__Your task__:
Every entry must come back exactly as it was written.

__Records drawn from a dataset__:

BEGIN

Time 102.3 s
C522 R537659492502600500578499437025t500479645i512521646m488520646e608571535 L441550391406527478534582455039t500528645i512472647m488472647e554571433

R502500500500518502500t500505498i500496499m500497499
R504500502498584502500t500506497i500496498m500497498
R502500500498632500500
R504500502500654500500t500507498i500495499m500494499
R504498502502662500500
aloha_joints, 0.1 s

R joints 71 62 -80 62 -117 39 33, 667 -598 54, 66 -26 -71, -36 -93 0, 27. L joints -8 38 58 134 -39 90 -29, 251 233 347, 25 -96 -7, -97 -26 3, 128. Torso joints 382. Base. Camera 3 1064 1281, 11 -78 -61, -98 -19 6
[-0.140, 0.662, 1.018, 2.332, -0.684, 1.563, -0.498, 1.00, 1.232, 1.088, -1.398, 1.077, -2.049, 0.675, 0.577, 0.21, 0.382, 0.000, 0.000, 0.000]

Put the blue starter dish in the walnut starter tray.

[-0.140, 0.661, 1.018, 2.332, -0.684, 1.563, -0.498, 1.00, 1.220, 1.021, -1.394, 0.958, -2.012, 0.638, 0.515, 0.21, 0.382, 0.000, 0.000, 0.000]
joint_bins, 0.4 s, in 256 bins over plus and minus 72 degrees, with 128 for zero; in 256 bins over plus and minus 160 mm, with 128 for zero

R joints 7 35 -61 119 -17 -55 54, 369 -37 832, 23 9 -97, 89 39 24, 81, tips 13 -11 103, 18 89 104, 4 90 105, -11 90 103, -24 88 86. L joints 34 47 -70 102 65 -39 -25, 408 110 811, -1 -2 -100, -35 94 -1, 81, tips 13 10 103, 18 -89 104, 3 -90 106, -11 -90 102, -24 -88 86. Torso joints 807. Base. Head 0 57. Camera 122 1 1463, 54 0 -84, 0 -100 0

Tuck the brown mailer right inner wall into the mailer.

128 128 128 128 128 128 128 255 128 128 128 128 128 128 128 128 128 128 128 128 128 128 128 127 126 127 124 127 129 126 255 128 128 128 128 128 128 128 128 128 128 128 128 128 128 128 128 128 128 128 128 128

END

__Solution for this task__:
Time 102.3 s
C522 R537659492502600500578499437025t500479645i512521646m488520646e608571535 L441550391406527478534582455039t500528645i512472647m488472647e554571433

R502500500500518502500t500505498i500496499m500497499
R504500502498584502500t500506497i500496498m500497498
R502500500498632500500
R504500502500654500500t500507498i500495499m500494499
R504498502502662500500
aloha_joints, 0.1 s

R joints 71 62 -80 62 -117 39 33, 667 -598 54, 66 -26 -71, -36 -93 0, 27. L joints -8 38 58 134 -39 90 -29, 251 233 347, 25 -96 -7, -97 -26 3, 128. Torso joints 382. Base. Camera 3 1064 1281, 11 -78 -61, -98 -19 6
[-0.140, 0.662, 1.018, 2.332, -0.684, 1.563, -0.498, 1.00, 1.232, 1.088, -1.398, 1.077, -2.049, 0.675, 0.577, 0.21, 0.382, 0.000, 0.000, 0.000]

Put the blue starter dish in the walnut starter tray.

[-0.140, 0.661, 1.018, 2.332, -0.684, 1.563, -0.498, 1.00, 1.220, 1.021, -1.394, 0.958, -2.012, 0.638, 0.515, 0.21, 0.382, 0.000, 0.000, 0.000]
joint_bins, 0.4 s, in 256 bins over plus and minus 72 degrees, with 128 for zero; in 256 bins over plus and minus 160 mm, with 128 for zero

R joints 7 35 -61 119 -17 -55 54, 369 -37 832, 23 9 -97, 89 39 24, 81, tips 13 -11 103, 18 89 104, 4 90 105, -11 90 103, -24 88 86. L joints 34 47 -70 102 65 -39 -25, 408 110 811, -1 -2 -100, -35 94 -1, 81, tips 13 10 103, 18 -89 104, 3 -90 106, -11 -90 102, -24 -88 86. Torso joints 807. Base. Head 0 57. Camera 122 1 1463, 54 0 -84, 0 -100 0

Tuck the brown mailer right inner wall into the mailer.

128 128 128 128 128 128 128 255 128 128 128 128 128 128 128 128 128 128 128 128 128 128 128 127 126 127 124 127 129 126 255 128 128 128 128 128 128 128 128 128 128 128 128 128 128 128 128 128 128 128 128 128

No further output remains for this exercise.